We can “build up” the combined refraction from the two surfaces that are in contact. (Here we adopt the following sign‐convention: distances measured in the direction of ray propagation are positive; a spherical surface has positive radius if its center of curvature is to the right of the vertex.)

The lens is made of glass (n₍glass₎ = 1.5). Its upper (concave) surface is in contact with a liquid of n₍liq₎ = 1.3 and has radius R₁ = 30 cm, while its lower (convex) surface is in air (n₍air₎ = 1) with R₂ = 20 cm.

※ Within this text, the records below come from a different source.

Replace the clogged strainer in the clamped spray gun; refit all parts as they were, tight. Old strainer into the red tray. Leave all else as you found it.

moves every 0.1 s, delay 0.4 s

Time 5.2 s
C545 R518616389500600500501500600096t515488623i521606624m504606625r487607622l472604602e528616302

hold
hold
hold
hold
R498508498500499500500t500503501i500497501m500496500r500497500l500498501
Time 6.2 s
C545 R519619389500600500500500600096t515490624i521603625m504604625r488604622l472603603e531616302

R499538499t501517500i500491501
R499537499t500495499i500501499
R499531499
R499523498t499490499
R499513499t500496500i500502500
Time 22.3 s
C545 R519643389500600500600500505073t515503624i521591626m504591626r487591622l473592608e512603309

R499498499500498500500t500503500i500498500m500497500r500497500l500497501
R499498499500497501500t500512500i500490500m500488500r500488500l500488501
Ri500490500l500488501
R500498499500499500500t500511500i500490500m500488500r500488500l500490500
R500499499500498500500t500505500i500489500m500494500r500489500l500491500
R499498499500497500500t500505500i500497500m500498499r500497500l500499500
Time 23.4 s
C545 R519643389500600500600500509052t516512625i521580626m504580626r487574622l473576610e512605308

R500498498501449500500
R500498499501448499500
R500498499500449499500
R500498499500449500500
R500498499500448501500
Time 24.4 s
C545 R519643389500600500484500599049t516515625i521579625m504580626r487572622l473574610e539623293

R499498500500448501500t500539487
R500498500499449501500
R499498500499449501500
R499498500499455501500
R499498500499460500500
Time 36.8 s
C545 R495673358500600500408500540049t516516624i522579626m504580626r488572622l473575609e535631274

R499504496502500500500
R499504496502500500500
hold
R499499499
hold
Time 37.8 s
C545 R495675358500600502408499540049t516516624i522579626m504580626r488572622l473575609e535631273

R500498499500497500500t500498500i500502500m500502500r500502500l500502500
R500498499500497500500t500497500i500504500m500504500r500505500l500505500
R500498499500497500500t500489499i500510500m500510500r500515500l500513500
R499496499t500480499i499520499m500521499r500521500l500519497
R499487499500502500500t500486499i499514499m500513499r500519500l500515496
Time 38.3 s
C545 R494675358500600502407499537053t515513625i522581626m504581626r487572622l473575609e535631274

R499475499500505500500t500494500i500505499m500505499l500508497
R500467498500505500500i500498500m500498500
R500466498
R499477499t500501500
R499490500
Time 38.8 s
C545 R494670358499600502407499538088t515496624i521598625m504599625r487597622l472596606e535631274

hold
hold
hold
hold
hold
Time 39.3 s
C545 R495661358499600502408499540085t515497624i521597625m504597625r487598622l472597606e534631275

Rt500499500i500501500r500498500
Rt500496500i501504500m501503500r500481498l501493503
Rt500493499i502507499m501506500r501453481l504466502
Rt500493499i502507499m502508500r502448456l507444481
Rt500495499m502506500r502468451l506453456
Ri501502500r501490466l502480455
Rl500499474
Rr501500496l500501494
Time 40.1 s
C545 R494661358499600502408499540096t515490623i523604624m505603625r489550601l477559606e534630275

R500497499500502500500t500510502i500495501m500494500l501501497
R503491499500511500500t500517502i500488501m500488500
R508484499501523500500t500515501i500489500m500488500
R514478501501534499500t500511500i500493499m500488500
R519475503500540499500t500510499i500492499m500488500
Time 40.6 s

For two “refracting surfaces in contact” the net power (in units of cm⁻¹) is obtained by “adding” the powers of the individual surfaces. For a spherical surface the power is given by

  Power = (n₂ – n₁)/R

(with the appropriate sign for R). Thus we have

  Power of 1st surface = (1.5 – 1.3)/30 = 0.2/30 = 0.00667 cm⁻¹
  Power of 2nd surface = (n_air – n_glass)/R₂ = (1 – 1.5)/20 = (–0.5)/20 = –0.025 cm⁻¹

So, the net power is

  Φ = 0.00667 – 0.025 = –0.01833 cm⁻¹.

When the final medium is air (n = 1) the effective focal length (with the proper sign) is given by

  f = 1/Φ = 1/(–0.01833) ≈ –54.55 cm.

A negative focal length means that, as seen from the incident (liquid) side the combination is diverging. (If one wishes to express the answer to two‐significant–figures one may write –55 cm.)

Core Explanation:

1. For the first interface (liquid→glass):
     Power₁ = (1.5 – 1.3)/30 = 0.00667 cm⁻¹.

2. For the second interface (glass→air):
     Power₂ = (1 – 1.5)/20 = –0.025 cm⁻¹.

3. Net power:
     Φ = 0.00667 – 0.025 = –0.01833 cm⁻¹
     Effective focal length: f = 1/Φ ≈ –54.55 cm.